Balazs likens today’s environment to the internet boom of 1999 – only at 10× speed. For us, this acceleration underscores why scale data assets, disciplined architecture and a culture of experimentation remain critical to compounding value over time.
ASML’s AI edge
We also met ASML’s Silicon Valley team, acquired through Brion in 2007, which leads the company’s most complex computational challenges, including big data and AI-driven metrology. This team heads ASML’s advanced big data initiatives and takes on the toughest algorithmic problems. Meeting with this group, one of the most intricate parts of the company, was fascinating and underscored its critical role in shaping ASML’s future.

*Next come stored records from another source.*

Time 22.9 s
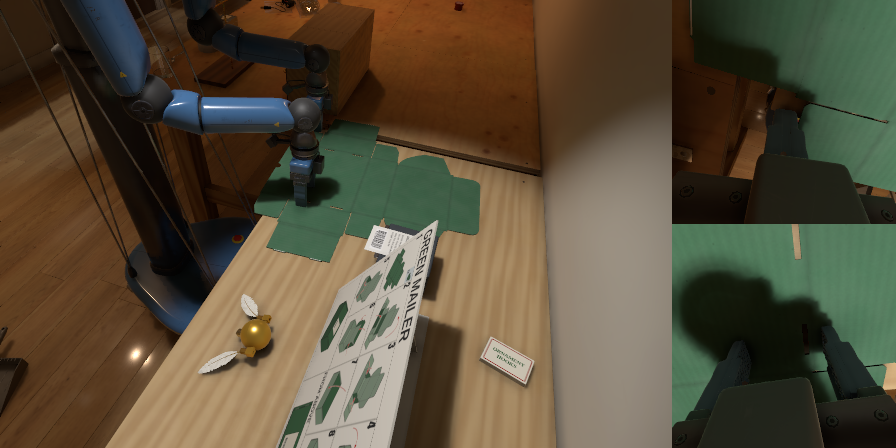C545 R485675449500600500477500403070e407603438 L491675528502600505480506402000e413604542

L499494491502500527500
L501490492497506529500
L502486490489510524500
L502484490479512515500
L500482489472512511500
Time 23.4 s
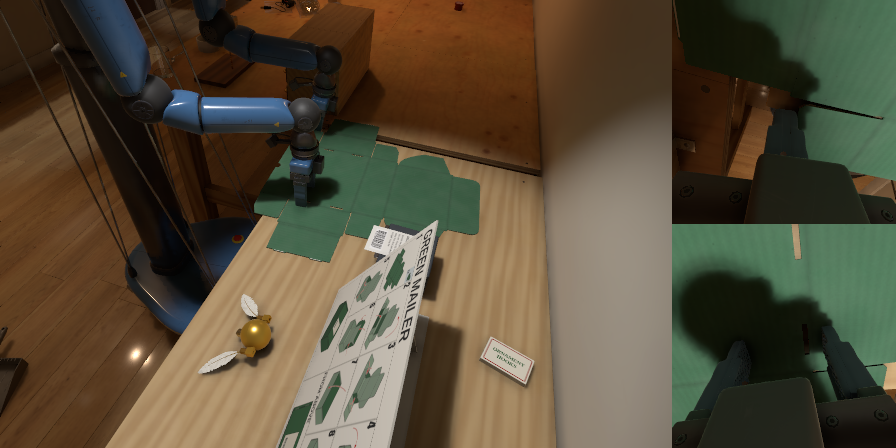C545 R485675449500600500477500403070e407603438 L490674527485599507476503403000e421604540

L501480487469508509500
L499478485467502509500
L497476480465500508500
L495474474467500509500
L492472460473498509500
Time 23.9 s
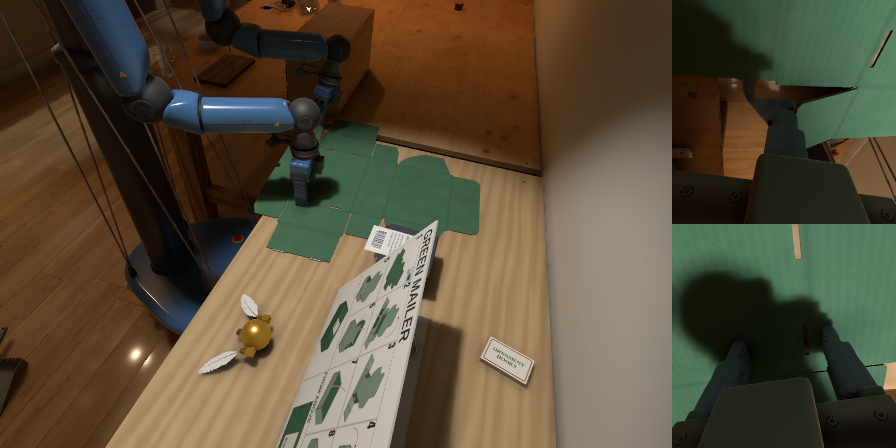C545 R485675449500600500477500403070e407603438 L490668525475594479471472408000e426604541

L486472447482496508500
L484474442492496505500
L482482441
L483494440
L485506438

Our visit reinforced two key points. First, TSMC’s extraordinary influence over the entire semiconductor ecosystem. And second, how much room there still is to make these systems run better. Most of the improvements so far have focused on the early stages of making a wafer, rather than fine tuning each individual chip in real time. Even small gains in yield really matter, so although progress will be gradual, the long term opportunity is substantial.
Opportunities and caution
During our trip, we gained a clear sense of the prevailing bias towards overinvestment in AI infrastructure and valuable insights from the businesses we met. From our perspective, AI is undoubtedly a transformational technology, one that will deliver productivity gains and improved decision quality through data insights. That said, we remain cautious about current infrastructure spending trends, mindful that no investment boom has ever perfectly matched supply with demand. Amazon and Microsoft stand out as industry titans with the financial strength and innovative capability to maintain leadership positions.

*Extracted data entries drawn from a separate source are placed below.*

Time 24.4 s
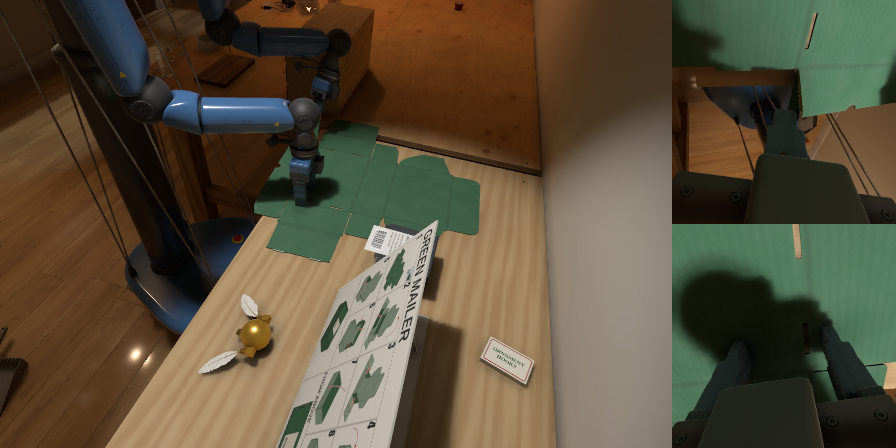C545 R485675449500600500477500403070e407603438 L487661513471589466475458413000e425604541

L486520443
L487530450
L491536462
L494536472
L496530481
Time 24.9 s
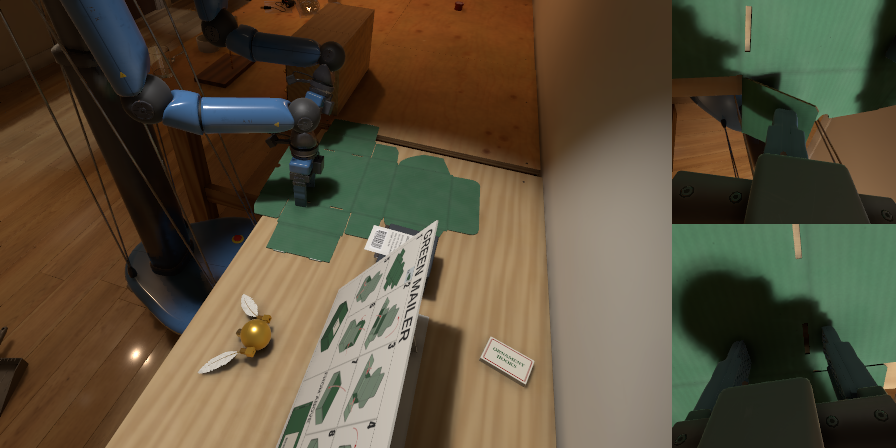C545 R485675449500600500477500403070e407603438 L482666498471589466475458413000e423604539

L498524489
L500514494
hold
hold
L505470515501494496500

On the software side, we believe the bear case has been overstated. AI-native challengers are seeking to disrupt incumbents, but leading firms such as Adobe and Intuit have responded decisively, embedding AI at the heart of their strategies. Their robust customer relationships and extensive proprietary data provide a strong advantage.

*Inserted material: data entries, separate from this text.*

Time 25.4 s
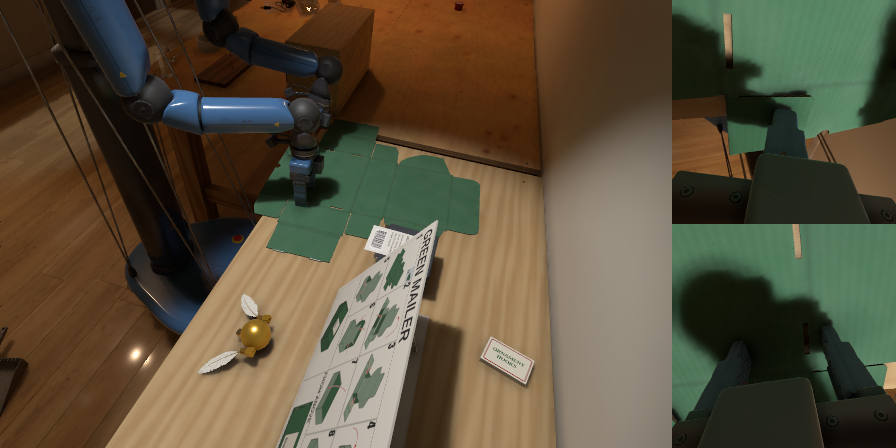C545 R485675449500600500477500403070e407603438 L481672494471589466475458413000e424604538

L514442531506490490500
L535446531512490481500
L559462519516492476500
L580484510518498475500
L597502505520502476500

Confident long-term outlook
Innovation is not confined to technology. We also met with several healthcare companies, including Edwards Lifesciences, Intuitive Surgical and ResMed. This sector has long been out of favour compared to technology, but we are confident that many of these businesses are developing innovative treatments that will benefit patients globally. Regardless of sector, we came away from this trip more convinced than ever that the US is home to many of the world’s most innovative and high-quality businesses – those positioned to thrive meaningfully over the long term.